Ces entretiens s’avèrent passionnants, grâce avant tout au travail de fourmi du maître de cérémonie : on sent que Richard Comballot a énormément bossé en amont, analysant les livres de l’interviewé et ses déclarations passées. Après quoi, selon un canevas assez reproductible, il pose d’abord des questions biographiques, notamment sur la jeunesse de son sujet, avant d’aborder titre à titre les œuvres publiées, puis en encourageant l’écrivain à faire la synthèse des thématiques qui traversent sa carrière et, enfin, évoquer le futur et les projets envisagés.

Si chaque entretien a un intérêt évident à titre individuel, la juxtaposition des différentes retranscriptions est également riche de sens, car elle permet au lecteur de comparer les rapports différents qu’entretiennent les auteurs à la littérature en général et à leur propre œuvre en particulier : il y a les instinctifs, les cérébraux, ceux qui se sentent le devoir de faire progresser leur lectorat, ceux qui écrivent avant tout pour eux-mêmes… Le lecteur pourra également s’amuser à trouver des points communs entre plusieurs écrivains, comme par exemple leur amour de la littérature de genre (s’ils écrivent tous de la science-fiction, ce n’est pas innocent), leur rapport à la solitude, leur refus de l’enracinement, une exigence formelle assez forte…

Trois de ces entretiens (Damasio, Beauverger, Calvo) sont inédits ; non limités par les contingences de la publication en revue, ils sont globalement plus longs et permettent d’aborder davantage en profondeur la biographie et la manière de fonctionner de leurs auteurs. A ce titre, on regrettera la relative brièveté de l’interview d’Emmanuel Jouanne, qu’on devine guère enclin à s’étendre sur son œuvre et sa vie, et qui, de fait, pâlit un peu de la comparaison avec ses confrères, alors que ses livres laissent présager davantage de matière quant aux considérations personnelles.

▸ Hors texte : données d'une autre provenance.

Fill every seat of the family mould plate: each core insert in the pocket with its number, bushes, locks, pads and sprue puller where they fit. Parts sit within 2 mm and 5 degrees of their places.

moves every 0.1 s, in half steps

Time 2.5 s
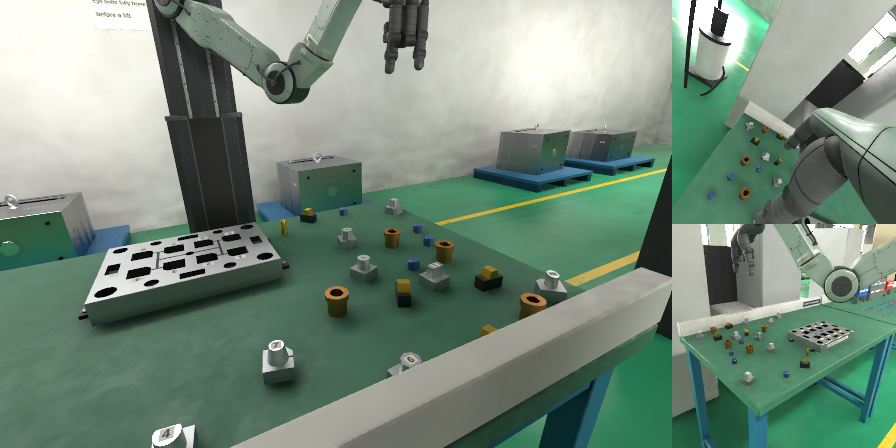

Enfin, de par le mélange de grand ancien (Curval), d’auteurs ayant débuté dans les années 80 (Barbéri, Jouanne) et d’autres ayant une carrière d’une quinzaine d’années au maximum (Damasio, Beauverger, Calvo, Henry) s’esquisse au fil des pages le profil d’un genre au cours des dernières décennies, entre la créativité exacerbée du début, la montée en maturité dans le fond comme dans la forme, la récession des années 90 et le renouveau des années 2000…

Au final, Clameurs - Portraits voltés propose une plongée particulièrement immersive dans l’œuvre et la vie de sept auteurs de la Volte, plongée qui finit par dresser en creux le panorama de la SF en France au cours des cinquante dernières années, champ en perpétuel mouvement dans lequel chacun de ces auteurs a sa place.